RSUD Belitung Timur Tangani Satu Warga Terduga Suspect Corona

KBRN, Manggar : Seorang warga Manggar Kabupaten Belitung Timur berinisial C (30) masuk ruang Instalasi Gawat Darurat (IGD) RSUD Belitung Timur (Beltim).

Pasien laki-laki tersebut masuk IGD sekitar pukul 23.30 WIB dan langsung mendapatkan pemeriksaan intensif dari petugas jaga karena mengeluhkan batuk-batuk namun tanpa adanya gejala demam.

Sebagai tindak lanjut adanya pasien yang bergejala mirip infeksi Coronavirus, akhirnya mengarahkan yang bersangkutan ke suspect Corona karena berhasil diketahui bahwa pasien tersebut terakhir pernah kontak dengan penderita suspect Corona.

Pemerintah Kabupaten Belitung Timur yang diwakili Wakil Bupati Belitung Timur Burhanudin, bersama Ketua DPRD Kabupaten Beltim Fezzi Uktolseja, Wakapolres Beltim Kompol Bambang, Kadinkes Beltim Yulhaidir, dan Direktur RSUD Beltim dr. Cahyo, langsung mengadakan konferensi pers terkait hal tersebut di Kantor Bupati Beltim, Minggu (15/3/2020) siang.

Direktur RSUD Beltim, Cahyo pada konferensi pers tersebut membenarkan, bahwa pasien tersebut beberapa hari terakhir pernah kontak dengan penderita yang suspect corona.

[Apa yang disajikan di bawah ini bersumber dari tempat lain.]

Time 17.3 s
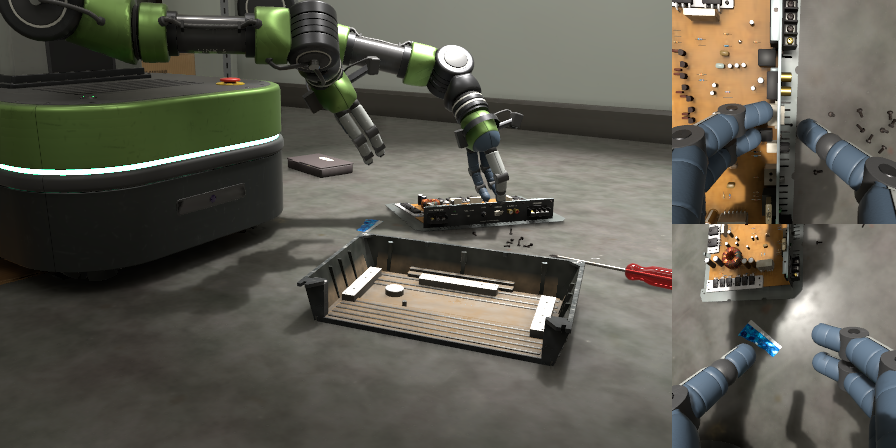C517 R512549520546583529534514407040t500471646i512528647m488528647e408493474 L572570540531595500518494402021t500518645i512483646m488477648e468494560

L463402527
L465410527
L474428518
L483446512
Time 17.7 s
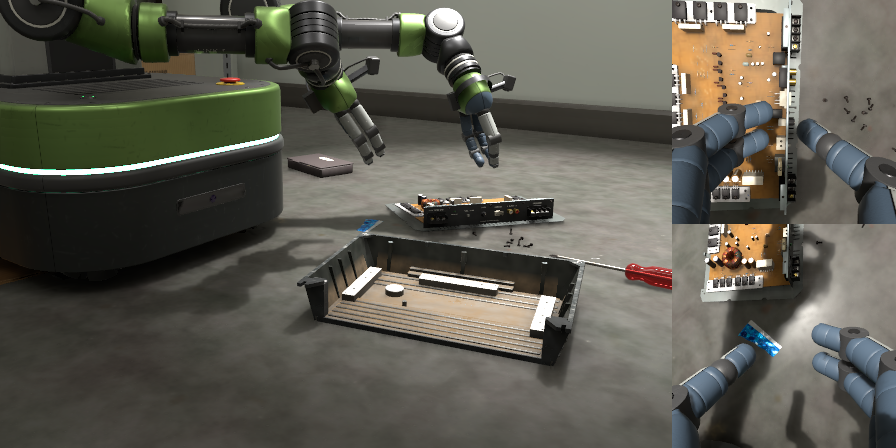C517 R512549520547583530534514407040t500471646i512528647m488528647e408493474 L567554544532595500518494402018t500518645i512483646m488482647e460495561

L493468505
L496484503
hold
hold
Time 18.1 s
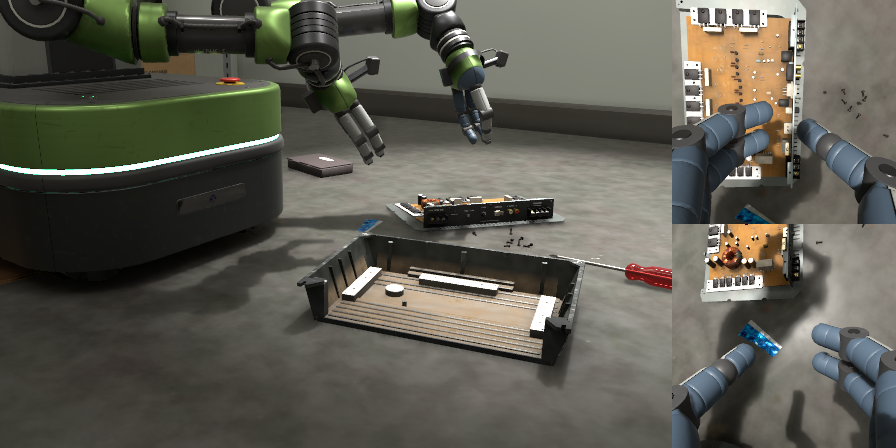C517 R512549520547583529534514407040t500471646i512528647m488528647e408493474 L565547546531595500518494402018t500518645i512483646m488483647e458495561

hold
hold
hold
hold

"Pasien tersebut laki-laki warga Manggar usia 30-an, datang kira-kira pukul 23.30 WIB tadi malam, dan kami baru bisa sampaikan sekarang karena memang yang bersangkutan langsung dalam penanganan serius oleh dokter jaga. Dan berdasarkan keterangan yang kami gali dari pasien, ia mengaku pernah kontak dengan pasien yang positif Corona beberapa hari terakhir. Ia baru pulang dari Bogor. Saat datang (ke RSUD Beltim) keluhannya batuk, tapi tidak sesak nafas. Batuknya sudah 6 (enam) hari terakhir. Siang ini kita rujuk ke UPT RSU dr.H.Marsidi Judono Tanjungpandan Belitung, walaupun dari hasil screening di ruang isolasi negatif," kata Cahyo, Minggu (15/3/2020).

Sementara Wakil Bupati Belitung Timur, Burhanudin menjelaskan bahwa Pemerintah Kabupaten Belitung Timur segera mengambil langkah strategis menyikapi adanya pasien terduga Covid-19 ini.

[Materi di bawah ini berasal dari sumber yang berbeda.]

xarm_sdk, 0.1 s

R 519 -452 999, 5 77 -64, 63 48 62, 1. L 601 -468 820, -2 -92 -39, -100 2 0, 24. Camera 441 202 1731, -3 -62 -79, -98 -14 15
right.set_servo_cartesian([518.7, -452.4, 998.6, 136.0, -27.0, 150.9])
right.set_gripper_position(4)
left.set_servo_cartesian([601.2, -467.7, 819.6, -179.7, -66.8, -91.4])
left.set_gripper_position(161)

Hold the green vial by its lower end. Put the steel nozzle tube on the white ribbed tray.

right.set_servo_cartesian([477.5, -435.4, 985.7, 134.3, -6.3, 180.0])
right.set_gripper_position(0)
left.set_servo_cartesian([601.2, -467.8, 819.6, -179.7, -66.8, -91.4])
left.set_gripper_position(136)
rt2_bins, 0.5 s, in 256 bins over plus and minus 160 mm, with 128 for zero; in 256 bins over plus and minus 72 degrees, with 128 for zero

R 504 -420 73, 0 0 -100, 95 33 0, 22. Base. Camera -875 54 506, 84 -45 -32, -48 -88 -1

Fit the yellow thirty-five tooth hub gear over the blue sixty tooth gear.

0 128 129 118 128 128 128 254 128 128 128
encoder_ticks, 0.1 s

"Kita liburkan sekolah di Beltim semua tingkatan dari mulai PAUD hingga SMA terhitung Selasa, 17 Maret nanti hingga dua minggu ke depan. Oleh karena itu, kita semua kumpul di sini untuk berkoordinasi dengan seluruh yang terkait dengan penanganan dan antisipasi ke depan. Kita harapkan ini negatif. Intinya kita ingin masyarakat tenang, kita ingin tidak ada kepanikan dan percayakan dengan penanganan dokter," jelas Burhanudin.

Senada dengan Wabup, Ketua DPRD Kabupaten Belitung Timur, Fezzi Uktolseja menyampaikan bahwa pihaknya akan turun memeriksa kesiapan Kabupaten Belitung Timur dalam penanganan pasien.

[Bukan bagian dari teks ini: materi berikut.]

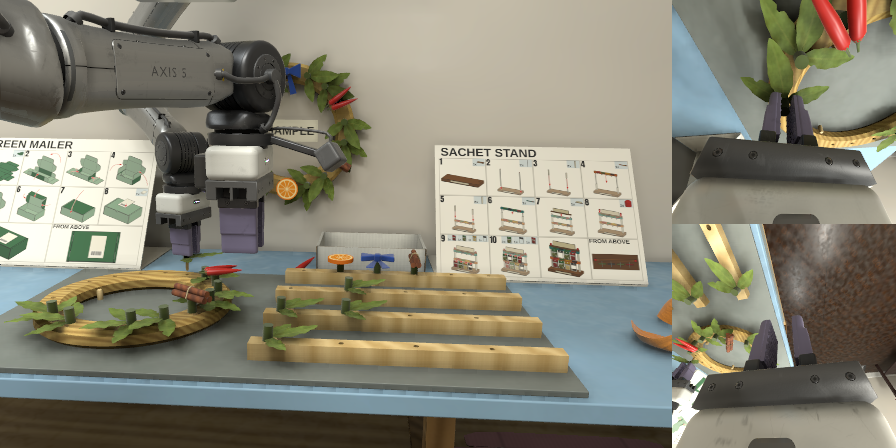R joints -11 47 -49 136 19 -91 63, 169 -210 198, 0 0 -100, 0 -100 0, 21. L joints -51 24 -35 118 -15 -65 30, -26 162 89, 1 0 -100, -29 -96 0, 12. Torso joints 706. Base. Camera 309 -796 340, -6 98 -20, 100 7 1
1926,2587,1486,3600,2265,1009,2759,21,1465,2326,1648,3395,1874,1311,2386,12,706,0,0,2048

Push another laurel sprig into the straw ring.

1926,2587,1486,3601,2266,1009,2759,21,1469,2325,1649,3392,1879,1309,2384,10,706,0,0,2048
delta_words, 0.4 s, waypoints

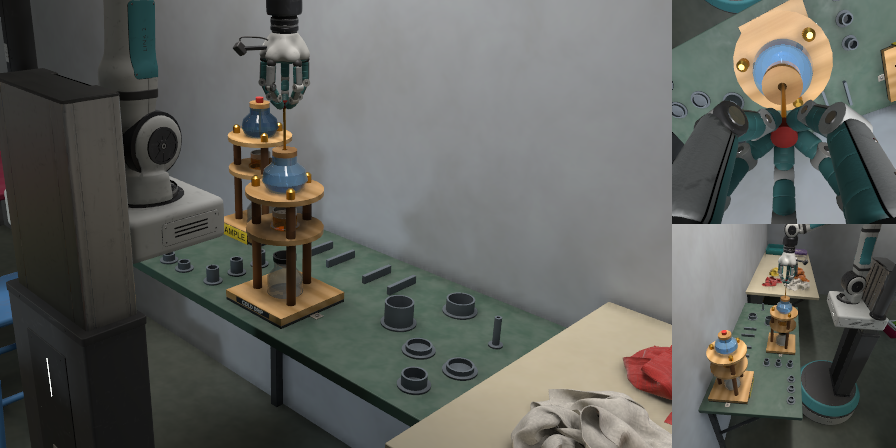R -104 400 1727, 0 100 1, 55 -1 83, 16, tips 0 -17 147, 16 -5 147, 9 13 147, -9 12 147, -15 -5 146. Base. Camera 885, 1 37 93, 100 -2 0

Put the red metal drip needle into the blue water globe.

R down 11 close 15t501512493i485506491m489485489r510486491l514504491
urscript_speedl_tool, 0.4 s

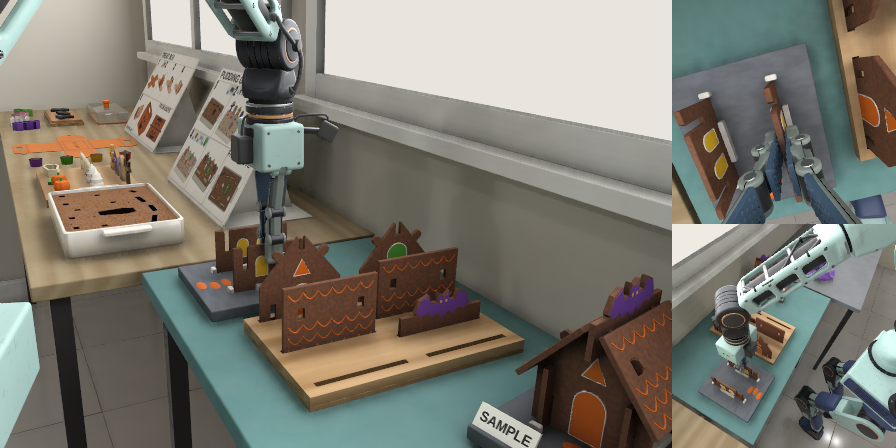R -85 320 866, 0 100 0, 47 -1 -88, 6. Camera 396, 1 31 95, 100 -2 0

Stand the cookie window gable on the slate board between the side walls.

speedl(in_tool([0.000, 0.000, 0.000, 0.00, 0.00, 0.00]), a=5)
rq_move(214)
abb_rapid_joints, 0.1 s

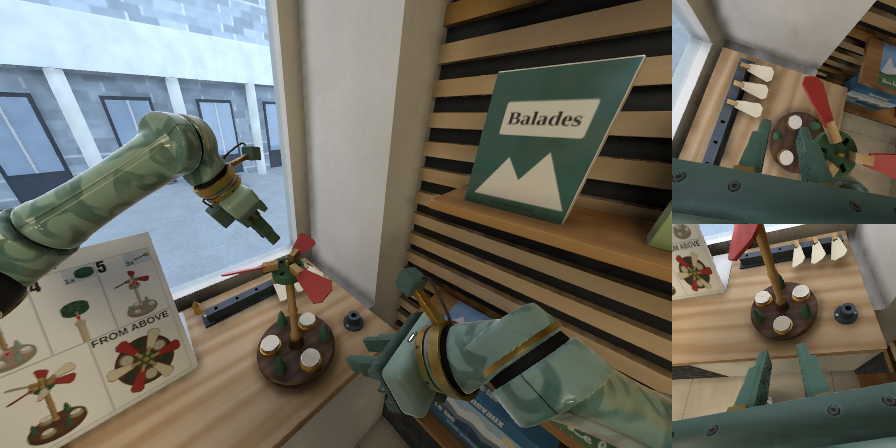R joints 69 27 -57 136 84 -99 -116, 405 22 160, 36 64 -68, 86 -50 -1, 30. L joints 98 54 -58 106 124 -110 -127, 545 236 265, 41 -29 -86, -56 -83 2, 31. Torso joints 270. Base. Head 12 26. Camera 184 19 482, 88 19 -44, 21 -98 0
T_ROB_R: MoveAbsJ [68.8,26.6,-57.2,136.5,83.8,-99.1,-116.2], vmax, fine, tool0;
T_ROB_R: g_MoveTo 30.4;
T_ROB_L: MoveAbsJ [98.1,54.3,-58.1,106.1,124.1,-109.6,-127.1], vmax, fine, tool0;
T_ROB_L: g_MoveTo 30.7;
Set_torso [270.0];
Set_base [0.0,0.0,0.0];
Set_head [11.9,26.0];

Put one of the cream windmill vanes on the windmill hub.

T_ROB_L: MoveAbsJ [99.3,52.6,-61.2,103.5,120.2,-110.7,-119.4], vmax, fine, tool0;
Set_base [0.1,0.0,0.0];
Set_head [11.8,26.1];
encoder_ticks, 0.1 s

"Kita besok kebetulan sudah jadwalkan pertemuan dengan Dinkes tapi keduluan ada kejadian ini. Dan segera kita akan periksa bagaimana kesiapan RSUD, terkait peralatan atau APD tenaga medis, ruang isolasi dan lain-lain. Mohon masyarakat tetap aktivitas biasa dan jangan panik," sebut Fezzi.

Dari pantauan RRI saat ini, pasien yang diduga suspect Corona tersebut masih dalam ruang isolasi dan terus dipantau kondisinya menit per menit dari tim medis RSUD Beltim yang menanganinya.

Dan saat ini pasien tersebut juga sedang persiapan dirujuk ke UPT RSU dr.H.Marsidi Judono, Tanjungpandan.